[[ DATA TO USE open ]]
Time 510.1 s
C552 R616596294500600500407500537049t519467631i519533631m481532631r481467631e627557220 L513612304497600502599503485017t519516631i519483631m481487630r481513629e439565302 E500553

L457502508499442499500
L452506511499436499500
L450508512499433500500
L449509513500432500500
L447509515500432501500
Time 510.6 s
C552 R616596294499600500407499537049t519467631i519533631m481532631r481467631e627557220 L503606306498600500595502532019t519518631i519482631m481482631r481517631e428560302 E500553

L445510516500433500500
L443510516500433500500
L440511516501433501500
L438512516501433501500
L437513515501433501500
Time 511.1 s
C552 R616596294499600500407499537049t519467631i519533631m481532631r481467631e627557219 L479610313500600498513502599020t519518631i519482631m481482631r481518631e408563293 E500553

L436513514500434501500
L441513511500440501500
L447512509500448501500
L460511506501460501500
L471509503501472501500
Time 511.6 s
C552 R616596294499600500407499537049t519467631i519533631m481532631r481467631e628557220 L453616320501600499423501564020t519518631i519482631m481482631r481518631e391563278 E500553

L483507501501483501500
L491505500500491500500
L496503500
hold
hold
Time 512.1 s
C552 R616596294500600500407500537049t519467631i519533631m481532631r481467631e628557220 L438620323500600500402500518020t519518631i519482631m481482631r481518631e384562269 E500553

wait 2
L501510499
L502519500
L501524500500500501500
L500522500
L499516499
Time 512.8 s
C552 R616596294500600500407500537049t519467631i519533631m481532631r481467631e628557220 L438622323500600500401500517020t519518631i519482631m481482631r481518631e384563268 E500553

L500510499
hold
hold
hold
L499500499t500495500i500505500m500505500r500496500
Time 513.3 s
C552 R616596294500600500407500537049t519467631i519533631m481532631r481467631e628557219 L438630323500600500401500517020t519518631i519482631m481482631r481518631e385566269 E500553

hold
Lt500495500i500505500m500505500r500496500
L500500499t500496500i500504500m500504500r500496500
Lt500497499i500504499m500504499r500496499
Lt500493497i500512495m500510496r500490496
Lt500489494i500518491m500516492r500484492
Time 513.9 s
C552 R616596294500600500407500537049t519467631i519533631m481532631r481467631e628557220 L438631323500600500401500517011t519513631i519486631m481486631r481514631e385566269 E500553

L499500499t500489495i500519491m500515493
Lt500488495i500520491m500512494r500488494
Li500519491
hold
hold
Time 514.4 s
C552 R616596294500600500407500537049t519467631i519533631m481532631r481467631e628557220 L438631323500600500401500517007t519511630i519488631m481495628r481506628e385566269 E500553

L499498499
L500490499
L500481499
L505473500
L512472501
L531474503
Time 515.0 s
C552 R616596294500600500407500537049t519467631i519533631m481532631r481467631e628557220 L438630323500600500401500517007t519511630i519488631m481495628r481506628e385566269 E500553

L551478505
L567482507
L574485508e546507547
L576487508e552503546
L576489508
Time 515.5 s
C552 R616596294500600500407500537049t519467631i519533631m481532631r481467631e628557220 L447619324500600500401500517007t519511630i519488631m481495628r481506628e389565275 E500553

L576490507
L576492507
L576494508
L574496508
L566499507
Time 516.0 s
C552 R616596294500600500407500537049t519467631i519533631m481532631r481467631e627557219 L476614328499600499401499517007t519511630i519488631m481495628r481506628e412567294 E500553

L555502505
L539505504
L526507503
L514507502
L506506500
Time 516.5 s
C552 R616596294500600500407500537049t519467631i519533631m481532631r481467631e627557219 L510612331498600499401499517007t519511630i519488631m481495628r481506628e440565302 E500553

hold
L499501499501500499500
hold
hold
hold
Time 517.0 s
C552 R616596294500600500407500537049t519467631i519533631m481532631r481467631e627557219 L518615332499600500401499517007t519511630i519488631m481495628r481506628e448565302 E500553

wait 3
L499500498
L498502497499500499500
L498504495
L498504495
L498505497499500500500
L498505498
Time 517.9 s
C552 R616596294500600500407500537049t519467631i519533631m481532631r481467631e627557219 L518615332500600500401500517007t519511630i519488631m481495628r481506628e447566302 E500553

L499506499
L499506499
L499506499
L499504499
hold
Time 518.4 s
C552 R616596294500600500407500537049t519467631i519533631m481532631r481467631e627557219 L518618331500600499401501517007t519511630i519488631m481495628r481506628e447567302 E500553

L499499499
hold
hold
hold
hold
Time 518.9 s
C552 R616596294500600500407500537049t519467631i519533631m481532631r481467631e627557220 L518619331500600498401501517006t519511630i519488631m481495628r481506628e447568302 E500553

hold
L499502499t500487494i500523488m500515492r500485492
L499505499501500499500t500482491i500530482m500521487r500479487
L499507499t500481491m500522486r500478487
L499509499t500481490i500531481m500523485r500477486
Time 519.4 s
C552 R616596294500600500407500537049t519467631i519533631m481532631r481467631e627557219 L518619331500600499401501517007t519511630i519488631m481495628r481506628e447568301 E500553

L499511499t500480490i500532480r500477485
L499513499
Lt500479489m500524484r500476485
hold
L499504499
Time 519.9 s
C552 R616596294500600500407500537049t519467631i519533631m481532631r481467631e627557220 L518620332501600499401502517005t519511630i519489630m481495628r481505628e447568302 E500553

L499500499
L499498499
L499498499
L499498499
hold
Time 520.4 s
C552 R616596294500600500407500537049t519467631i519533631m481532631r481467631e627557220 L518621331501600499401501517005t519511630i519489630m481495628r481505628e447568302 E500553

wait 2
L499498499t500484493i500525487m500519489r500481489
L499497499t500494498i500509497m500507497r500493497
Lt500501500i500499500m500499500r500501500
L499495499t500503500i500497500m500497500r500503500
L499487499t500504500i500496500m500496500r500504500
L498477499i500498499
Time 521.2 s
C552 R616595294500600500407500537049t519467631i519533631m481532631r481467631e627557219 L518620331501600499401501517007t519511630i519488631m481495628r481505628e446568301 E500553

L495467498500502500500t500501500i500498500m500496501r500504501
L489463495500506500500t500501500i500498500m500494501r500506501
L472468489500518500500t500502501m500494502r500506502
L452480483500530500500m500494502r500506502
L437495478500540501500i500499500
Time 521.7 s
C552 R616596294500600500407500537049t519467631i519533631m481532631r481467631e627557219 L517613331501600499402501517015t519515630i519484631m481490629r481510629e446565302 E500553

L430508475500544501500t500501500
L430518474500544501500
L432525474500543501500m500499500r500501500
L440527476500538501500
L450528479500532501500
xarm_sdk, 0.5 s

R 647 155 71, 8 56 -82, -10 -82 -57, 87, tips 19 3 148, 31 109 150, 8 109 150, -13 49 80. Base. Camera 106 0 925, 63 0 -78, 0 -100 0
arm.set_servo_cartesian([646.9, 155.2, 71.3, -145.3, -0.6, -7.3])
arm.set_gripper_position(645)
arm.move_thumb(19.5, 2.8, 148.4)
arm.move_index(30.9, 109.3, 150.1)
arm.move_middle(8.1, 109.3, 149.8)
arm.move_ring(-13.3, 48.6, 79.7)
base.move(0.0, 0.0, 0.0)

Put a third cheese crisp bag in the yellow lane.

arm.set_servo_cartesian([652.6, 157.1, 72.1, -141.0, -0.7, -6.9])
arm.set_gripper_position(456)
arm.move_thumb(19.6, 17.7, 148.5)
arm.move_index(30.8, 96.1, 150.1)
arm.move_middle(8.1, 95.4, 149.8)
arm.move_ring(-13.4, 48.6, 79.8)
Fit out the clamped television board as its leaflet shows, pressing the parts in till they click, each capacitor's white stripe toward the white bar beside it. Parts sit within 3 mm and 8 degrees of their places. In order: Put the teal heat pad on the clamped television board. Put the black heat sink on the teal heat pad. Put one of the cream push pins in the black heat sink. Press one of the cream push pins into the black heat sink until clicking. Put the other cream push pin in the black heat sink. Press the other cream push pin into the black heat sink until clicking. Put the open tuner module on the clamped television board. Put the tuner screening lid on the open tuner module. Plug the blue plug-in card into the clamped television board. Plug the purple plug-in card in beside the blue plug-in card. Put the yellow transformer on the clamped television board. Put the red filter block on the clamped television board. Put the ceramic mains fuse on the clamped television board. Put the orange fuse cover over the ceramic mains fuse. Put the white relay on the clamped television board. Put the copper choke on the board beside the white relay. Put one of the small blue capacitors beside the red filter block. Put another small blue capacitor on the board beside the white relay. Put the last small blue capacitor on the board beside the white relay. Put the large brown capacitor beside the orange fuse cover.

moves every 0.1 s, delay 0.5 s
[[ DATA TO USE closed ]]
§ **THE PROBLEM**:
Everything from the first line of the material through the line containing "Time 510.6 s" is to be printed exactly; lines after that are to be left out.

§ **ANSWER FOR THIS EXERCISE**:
Time 510.1 s
C552 R616596294500600500407500537049t519467631i519533631m481532631r481467631e627557220 L513612304497600502599503485017t519516631i519483631m481487630r481513629e439565302 E500553

L457502508499442499500
L452506511499436499500
L450508512499433500500
L449509513500432500500
L447509515500432501500
Time 510.6 s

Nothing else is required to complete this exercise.